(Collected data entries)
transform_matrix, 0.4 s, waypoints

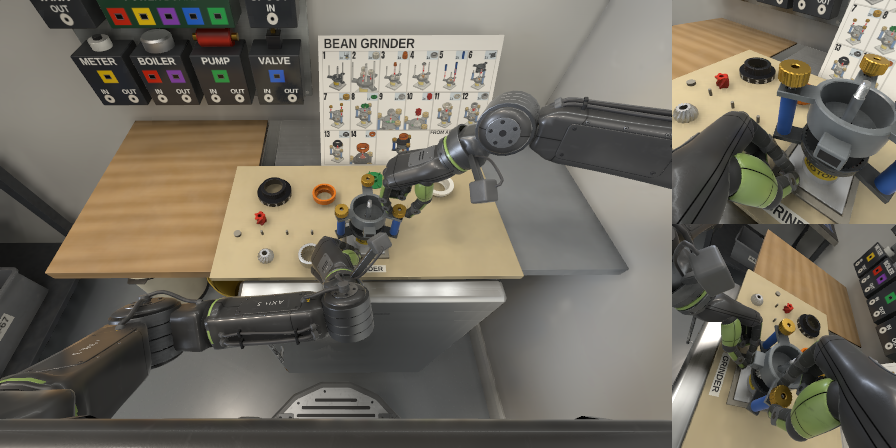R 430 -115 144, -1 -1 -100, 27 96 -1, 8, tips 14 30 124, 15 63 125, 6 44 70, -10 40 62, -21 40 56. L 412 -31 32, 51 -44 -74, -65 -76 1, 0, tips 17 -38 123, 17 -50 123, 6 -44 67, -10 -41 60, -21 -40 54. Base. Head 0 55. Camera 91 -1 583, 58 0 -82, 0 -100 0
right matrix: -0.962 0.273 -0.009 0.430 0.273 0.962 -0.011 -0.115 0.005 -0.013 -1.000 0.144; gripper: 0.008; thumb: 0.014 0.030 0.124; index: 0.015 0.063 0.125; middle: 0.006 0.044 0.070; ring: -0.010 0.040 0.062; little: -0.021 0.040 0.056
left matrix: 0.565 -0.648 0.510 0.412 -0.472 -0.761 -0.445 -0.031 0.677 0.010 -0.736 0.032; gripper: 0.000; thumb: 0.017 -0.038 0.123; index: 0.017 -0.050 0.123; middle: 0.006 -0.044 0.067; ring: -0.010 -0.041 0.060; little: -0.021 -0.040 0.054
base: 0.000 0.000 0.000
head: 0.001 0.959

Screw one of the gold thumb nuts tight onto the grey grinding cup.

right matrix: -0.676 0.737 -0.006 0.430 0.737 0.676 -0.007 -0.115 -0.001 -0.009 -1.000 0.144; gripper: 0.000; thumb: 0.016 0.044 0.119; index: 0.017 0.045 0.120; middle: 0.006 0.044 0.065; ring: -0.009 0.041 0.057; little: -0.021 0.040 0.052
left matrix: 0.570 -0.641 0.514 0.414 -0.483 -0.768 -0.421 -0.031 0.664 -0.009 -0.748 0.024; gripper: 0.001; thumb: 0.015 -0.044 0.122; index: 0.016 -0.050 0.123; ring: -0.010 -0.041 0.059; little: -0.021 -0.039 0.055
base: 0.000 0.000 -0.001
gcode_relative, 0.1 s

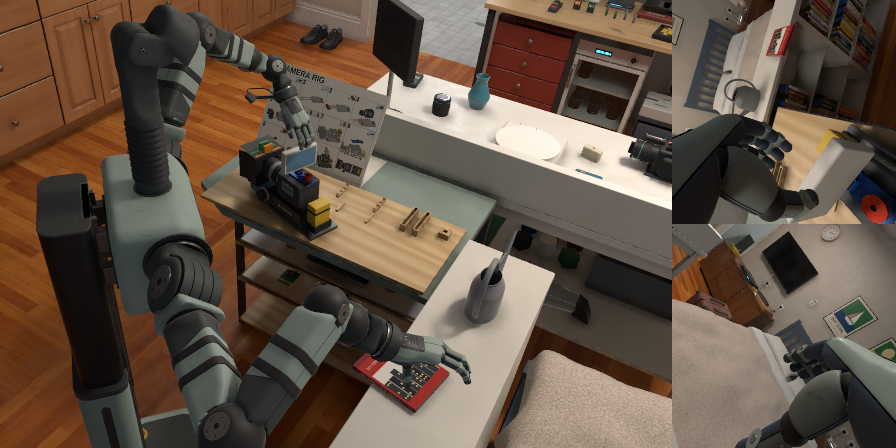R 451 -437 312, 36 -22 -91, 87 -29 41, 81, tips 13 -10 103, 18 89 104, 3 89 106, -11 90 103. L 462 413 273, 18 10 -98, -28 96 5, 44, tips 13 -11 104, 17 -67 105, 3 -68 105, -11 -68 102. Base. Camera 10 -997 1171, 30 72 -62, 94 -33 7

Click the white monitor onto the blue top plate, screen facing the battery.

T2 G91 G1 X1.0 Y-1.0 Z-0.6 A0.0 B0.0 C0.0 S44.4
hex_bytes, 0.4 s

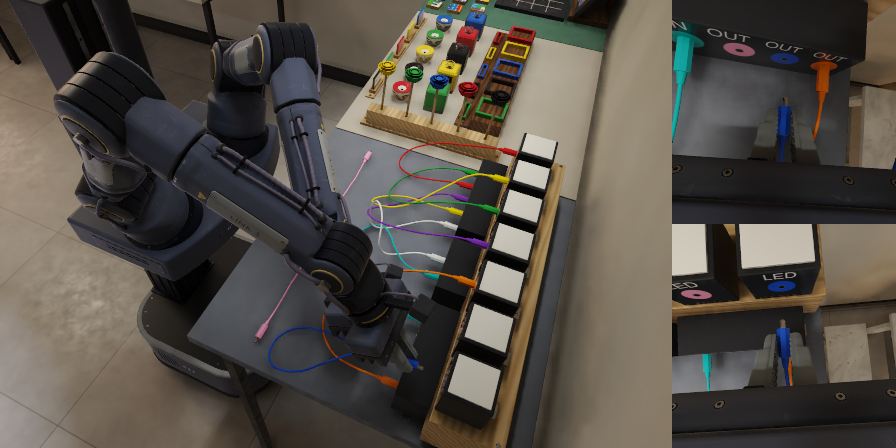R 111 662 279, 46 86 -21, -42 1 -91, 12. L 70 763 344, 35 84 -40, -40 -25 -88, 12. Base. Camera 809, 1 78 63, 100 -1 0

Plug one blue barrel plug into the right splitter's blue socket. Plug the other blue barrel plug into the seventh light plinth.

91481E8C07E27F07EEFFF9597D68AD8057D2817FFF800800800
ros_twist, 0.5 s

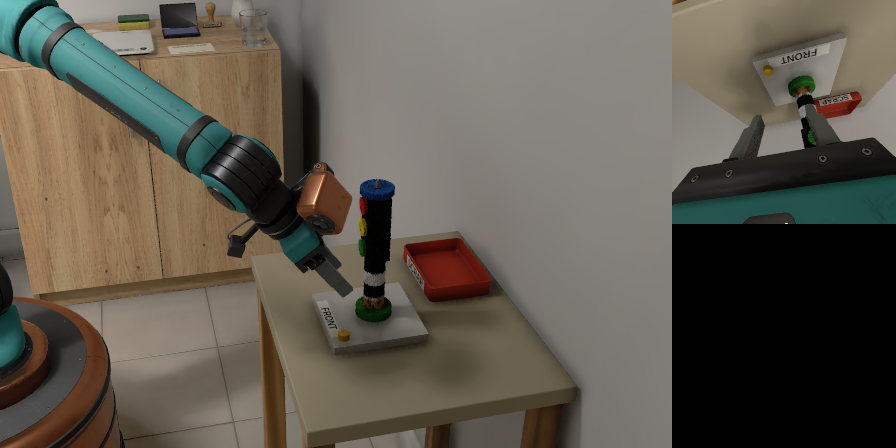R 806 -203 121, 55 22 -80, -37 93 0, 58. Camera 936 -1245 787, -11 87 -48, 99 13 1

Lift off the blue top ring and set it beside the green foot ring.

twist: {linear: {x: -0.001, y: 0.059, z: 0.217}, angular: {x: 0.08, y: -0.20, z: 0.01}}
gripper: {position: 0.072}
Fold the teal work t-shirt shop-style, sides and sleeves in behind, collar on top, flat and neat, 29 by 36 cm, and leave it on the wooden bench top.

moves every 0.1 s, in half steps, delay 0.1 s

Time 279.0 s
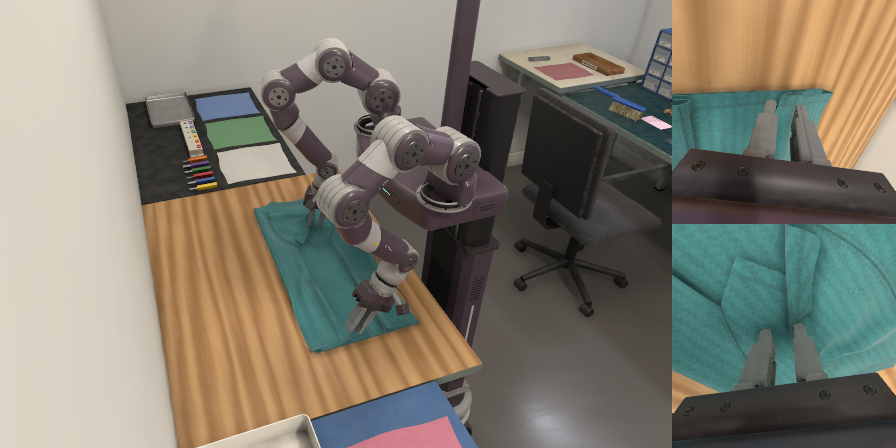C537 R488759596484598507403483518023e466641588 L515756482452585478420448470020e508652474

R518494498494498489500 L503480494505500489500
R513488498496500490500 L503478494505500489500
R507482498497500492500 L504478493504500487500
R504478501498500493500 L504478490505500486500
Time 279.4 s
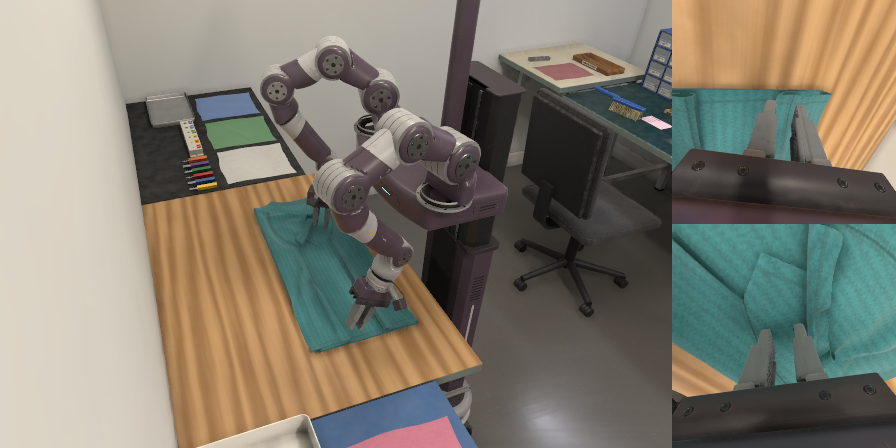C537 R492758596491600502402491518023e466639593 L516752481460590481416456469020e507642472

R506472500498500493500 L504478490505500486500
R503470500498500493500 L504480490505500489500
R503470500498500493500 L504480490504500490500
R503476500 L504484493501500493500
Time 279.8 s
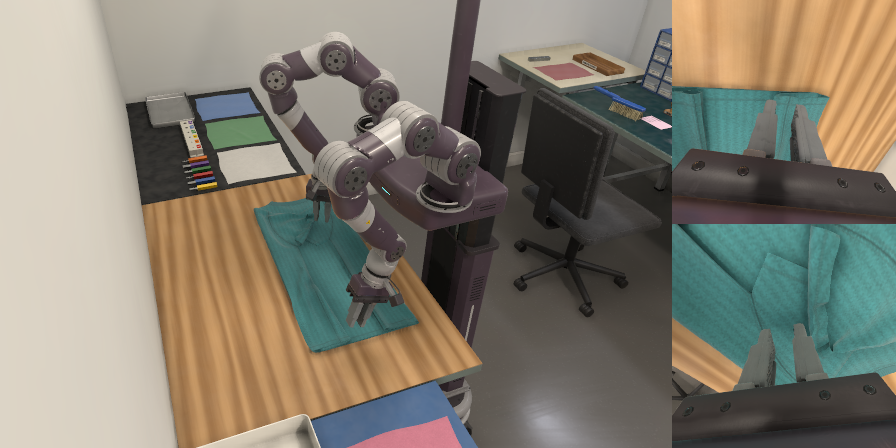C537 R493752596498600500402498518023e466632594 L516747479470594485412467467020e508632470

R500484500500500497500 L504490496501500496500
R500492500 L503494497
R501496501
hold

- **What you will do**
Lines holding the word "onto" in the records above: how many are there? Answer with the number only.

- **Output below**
2